The recommended dosage regimen for the triple pack is vonoprazan 20 mg plus amoxicillin 1,000 mg plus clarithromycin 500 mg, each twice daily (morning and evening, 12 hours apart) with or without food for 14 days. The recommended dosage regimen for the dual pak is vonoprazan 20 mg twice daily (morning and evening) plus amoxicillin 1,000 mg, three times a day (morning, midday, and evening), with or without food, for 14 days.

 

The paks are contraindicated in those with a known hypersensitivity to vonoprazan, amoxicillin or any other beta-lactams, clarithromycin, or any other macrolide antimicrobial and its components, and rilpivirine-containing products.

 

Due to the presence of clarithromycin in the triple paks, they are also contraindicated in those taking pimozide; lomitapide, lovastatin, and simvastatin; ergot alkaloids (ergotamine or dihydroergotamine); colchicine in renal or hepatic impairment; and those with a history of cholestatic jaundice/hepatic dysfunction.

 

Adverse reactions to the triple pak include dysgeusia, diarrhea, vulvovaginal candidiasis, headache, abdominal pain, and hypertension. Adverse reactions to the dual pak include diarrhea, abdominal pain, vulvovaginal candidiasis, and nasopharyngitis.

 

Reference: VOQUENZA Prescribing Information. 2022.

 

ASTHMA

Combination therapy more effective

The risk of severe asthma exacerbation is significantly lower in patients receiving a combination of albuterol and budesonide than albuterol alone.

 

In a multinational, phase 3, double-blind, randomized, event-driven trial, adults and adolescents older than 12 years of age were randomized 1:1:1 to receive either a high dose (180 mcg of albuterol and 160 mcg of budesonide; two actuations of 90 mcg and 80 mcg, respectively); a low dose (a fixed-dose combination of 180 mcg of albuterol and 80 mcg of budesonide; two actuations of 90 mcg and 40 mcg, respectively); or albuterol alone (180 mcg of albuterol; two actuations of 90 mcg).

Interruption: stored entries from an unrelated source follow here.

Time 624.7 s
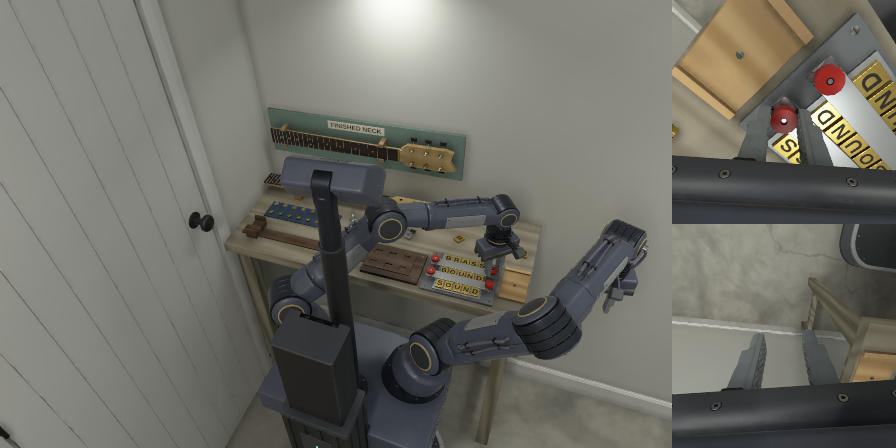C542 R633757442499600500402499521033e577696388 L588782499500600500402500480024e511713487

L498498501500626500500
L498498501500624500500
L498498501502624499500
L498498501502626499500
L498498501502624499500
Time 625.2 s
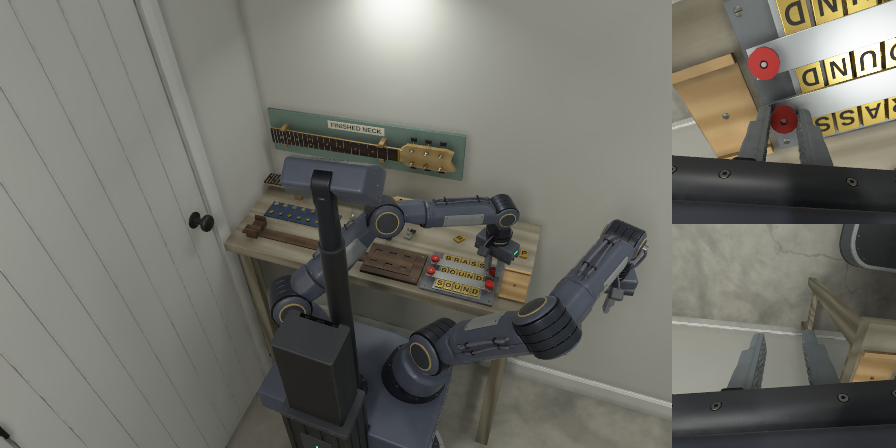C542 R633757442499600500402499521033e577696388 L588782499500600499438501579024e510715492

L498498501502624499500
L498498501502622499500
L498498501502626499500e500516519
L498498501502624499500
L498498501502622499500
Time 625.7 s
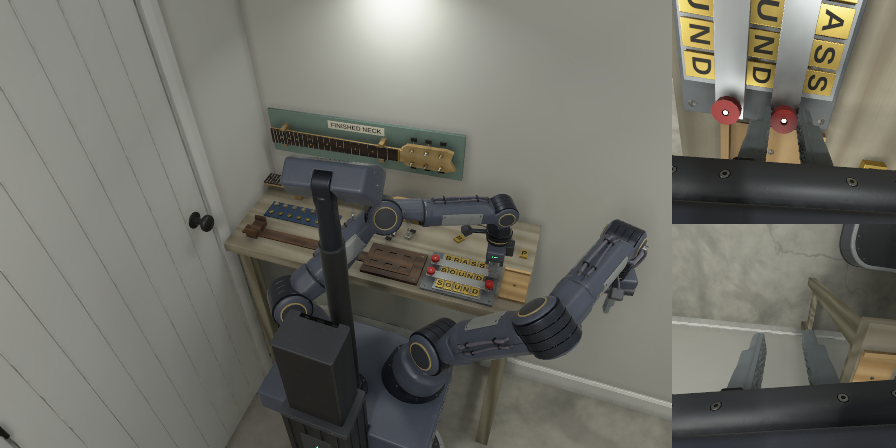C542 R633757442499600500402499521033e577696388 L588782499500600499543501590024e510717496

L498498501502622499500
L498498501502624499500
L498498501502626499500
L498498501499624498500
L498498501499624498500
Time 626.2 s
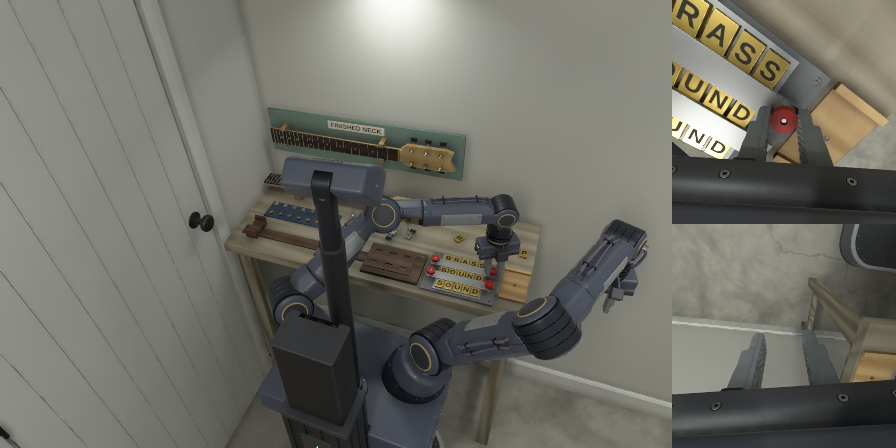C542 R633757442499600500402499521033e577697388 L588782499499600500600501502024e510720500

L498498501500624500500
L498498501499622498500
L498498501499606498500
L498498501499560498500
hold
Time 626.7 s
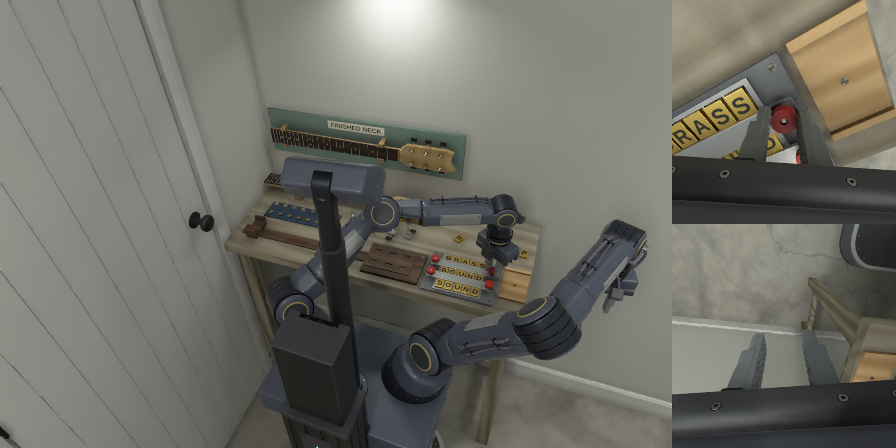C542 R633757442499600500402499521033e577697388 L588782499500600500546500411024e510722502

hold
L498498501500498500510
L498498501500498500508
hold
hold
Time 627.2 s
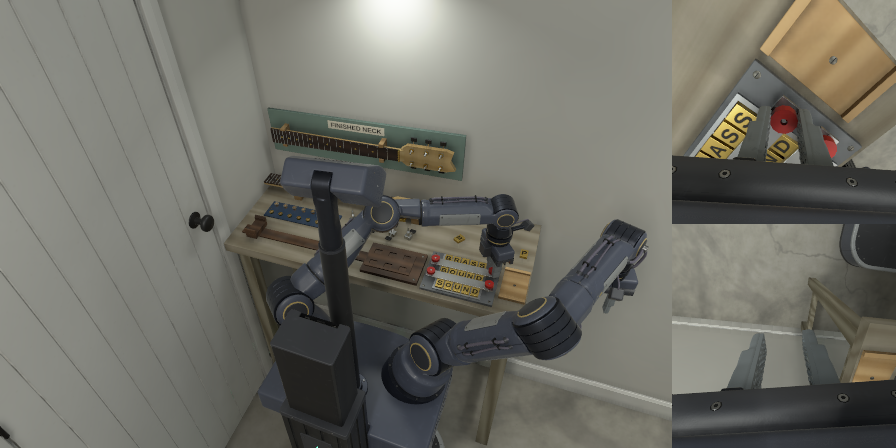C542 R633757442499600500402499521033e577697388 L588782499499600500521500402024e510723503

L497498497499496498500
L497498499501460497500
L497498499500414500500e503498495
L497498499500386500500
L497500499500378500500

Children between 4 and 11 years old were randomly assigned to the lower-dose combination group or the albuterol-alone group.

 

The primary efficacy endpoint for the trial was the first event of severe asthma exacerbation in a time-to-event analysis performed by the intention-to-treat population.

 

Out of the 3,132 participants, 97% were at least 12 years old.

 

The risk of severe asthma exacerbation was calculated to be 26% lower in the higher-dose combination group than in the albuterol-alone group (hazard ratio, 0.74; 95% confidence interval [CI], 0.62 to 0.89; P = .001). Compared with the albuterol-alone group, the lower-dose combination group's hazard ratio was 0.84 (95% CI, 0.71 to 1.00; P =.052). Adverse events were reportedly similar in the three groups.

 

Reference: Papi A, Chipps BE, Beasley R, et al. Albuterol-Budesonide fixed-dose combination rescue inhaler for asthma. N Engl J Med. 2022;386(22):2071-2083. doi:10.1056/nejmoa2203163.